Actually, I was wrong about the number of tests - they were testing separately for two different types of tumor, so they ran 40 tests, not 20, so the average number of false positive would be 2.
http://healthland.time.com/201.....?hpt=hp_t1
Here's a good article for you Ron.
the epidemiological and economic aspects of this are fairly interesting.
GO GO SUPERBUGS!
p.s. it's clearly a strain developed by jewish scientists to get revenge on Germans.
And the statist fucks of the tag-team WHO are taking it to Bailey! But wait... no... that's CHARLTON HESTON'S MUSIC!!! HE'S COMING IN TO THE RING!!! HE's GOING TO USE HIS SIGNATURE TAKE-DOWN- THE COLD, DEAD, FINGERS SUPLEX!!!
From reading the article it sounds like a lot more study is needed on the dangers of cell phones before any conclusions can be reached.

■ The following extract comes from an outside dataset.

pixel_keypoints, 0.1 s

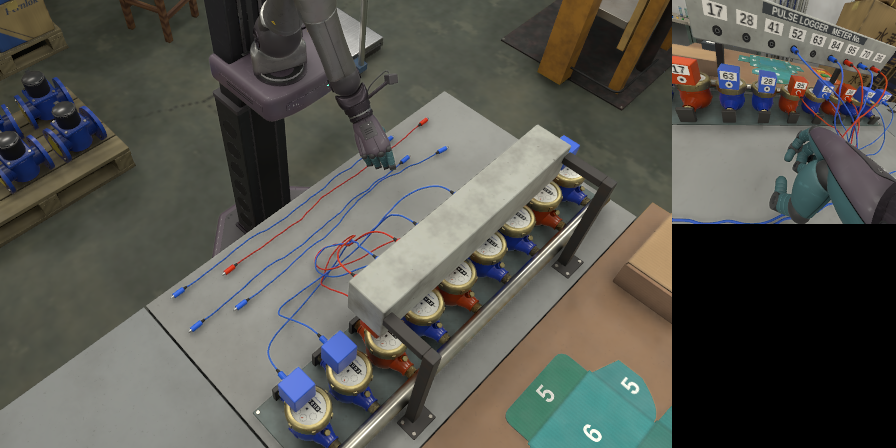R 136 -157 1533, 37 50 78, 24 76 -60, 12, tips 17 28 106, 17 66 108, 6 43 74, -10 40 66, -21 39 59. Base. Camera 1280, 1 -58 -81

If you read MSM articles on it (like the Boston Globe one I linked previously), you'll get the same bits about more research being needed. But then you'll find freaked-out recommendations like always using an earpiece and how parents may want to keep kids away from cell phones. No mention of how people might also want to do nothing because an observable effect has been difficult to tease out and the science is inconclusive.